On Day 3 we woke up angry. Mad at her and taking it out on each other. We are emotionally mature enough to recognize displaced anger and grief but all we could do was manage apologies after short temper flares.
By the third day, I didn’t think I could take it anymore. We had the option of leaving a message with the one tree service man that would come that evening, but Joseph wanted to wait until we had tried absolutely everything – including things he hadn’t thought of yet.
That choice of his made me angry with him. All his ideas kept putting him up in that tree or a nearby one and it didn’t seem to matter what words of stress came out of my mouth every time he got up in that tree, he could not comprehend that I felt bullied by the stress of repeatedly seeing both him and Maya in harm’s way.
I could not be the dutiful wife, cheering her husband on for “being the man.” As far as I was concerned, he couldn’t see or hear me. All he could do was keep trying everything he could think of to get that cat out of that tree.

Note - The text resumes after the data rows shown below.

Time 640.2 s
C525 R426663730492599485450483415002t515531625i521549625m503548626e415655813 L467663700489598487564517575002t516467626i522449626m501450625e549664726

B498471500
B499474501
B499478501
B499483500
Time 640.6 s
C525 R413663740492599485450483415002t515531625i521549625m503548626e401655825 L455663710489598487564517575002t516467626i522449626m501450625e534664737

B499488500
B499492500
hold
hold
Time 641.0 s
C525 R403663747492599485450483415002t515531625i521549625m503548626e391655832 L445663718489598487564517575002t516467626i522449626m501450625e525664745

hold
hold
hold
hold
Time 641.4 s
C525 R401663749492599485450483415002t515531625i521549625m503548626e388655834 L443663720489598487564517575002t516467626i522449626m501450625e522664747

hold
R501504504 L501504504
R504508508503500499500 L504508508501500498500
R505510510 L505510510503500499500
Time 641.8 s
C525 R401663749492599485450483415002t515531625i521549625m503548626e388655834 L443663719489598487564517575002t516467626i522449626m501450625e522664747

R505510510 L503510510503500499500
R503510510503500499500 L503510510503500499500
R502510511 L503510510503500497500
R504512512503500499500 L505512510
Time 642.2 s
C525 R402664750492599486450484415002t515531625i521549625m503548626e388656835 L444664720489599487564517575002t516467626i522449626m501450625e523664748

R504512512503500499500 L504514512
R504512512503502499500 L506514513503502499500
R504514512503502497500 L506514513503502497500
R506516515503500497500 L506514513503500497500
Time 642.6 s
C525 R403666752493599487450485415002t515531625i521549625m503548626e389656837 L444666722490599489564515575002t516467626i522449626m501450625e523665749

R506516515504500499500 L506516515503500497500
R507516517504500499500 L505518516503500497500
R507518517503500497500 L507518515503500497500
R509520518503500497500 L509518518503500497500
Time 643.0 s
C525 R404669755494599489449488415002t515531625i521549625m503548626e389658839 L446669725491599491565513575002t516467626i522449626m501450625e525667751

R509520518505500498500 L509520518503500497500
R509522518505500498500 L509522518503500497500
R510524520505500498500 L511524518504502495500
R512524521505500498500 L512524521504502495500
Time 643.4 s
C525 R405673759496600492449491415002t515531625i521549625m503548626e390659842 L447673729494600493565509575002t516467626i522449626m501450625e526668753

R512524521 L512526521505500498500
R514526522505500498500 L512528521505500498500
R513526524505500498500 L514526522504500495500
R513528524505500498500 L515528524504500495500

When he built the bridge between the trees, he insisted I go ahead and shower and get ready for work and let him accomplish his task. “I promise that smaller tree is no problem. I’m perfectly safe up there!”
I took my shower and cried the whole time about how selfish he was and how he wouldn’t take me into consideration.
In the meantime, he got that bridge built and before I went to work asked me to give him a break coaxing her down. When I went outside she was already in the smaller tree, hollering like mad!
At last, sweet relief!
Of course, it was a huge relief to have her back in the house. On the way to work, I was struck with how painfully exhausted I was. Probably because I was no longer manufacturing the adrenaline needed to get through those three stressful days. All that worry over her being stuck and his gladiator efforts to save her had created a whole lot of toxicity that also now had the chance to spill out.
Because I tend to over think things, I studied how I reacted to the stress of him going up in those trees the number of times and ways that he did. I analyzed it from every angle. I even studied it for weaknesses in our relationship.
And then I had a sweet epiphany. I stopped thinking about it and said to myself, “If I am not abiding in love, I am abiding in fear. There is always the option to make another choice and, once again, choose love.”
Over those three days, I was offered over and over and over again the choice for either love or fear. I kept choosing fear. The first night, when I mentally sent her a picture of how to get down out of that tree for the 500th time, I was as stuck as the kitten was – stuck in fear and worry. When I felt manic over Joseph climbing the trees, I was as stuck as the kitten – stuck in fear and worry.
However, when I chose to keep my process of my feelings to myself, trusting my process to work them out, then I began to choose love over fear. I blew it now and again – we both did with the anger that popped up on Day 3 – but we never dropped into arguing about being angry or about how we were relating to each other. That was a choice for love.
And when my intuition gave me the sentences, “If I am not abiding in love, I am abiding in fear. There is always the option to make another choice and, once again, choose love,” that was love winning.
Earlier today in conversation Joseph said, “It’s good to see you smile.” I guess he’d been paying attention to me all along.
His mode of operating is to trust me to my process rather than open a scary door by asking what’s wrong. Actually, we both operate that way. I practice trusting him to his process rather than risk being rejected by entering his psychic “man cave” too soon. These are also choices for love.
Maya is named after the Goddess of Illusion. This week she had me facing the illusion of fear so that I could choose love. I think I have to have a talk with this kitten about the meaning of her name and sweeter, softer ways to play with it!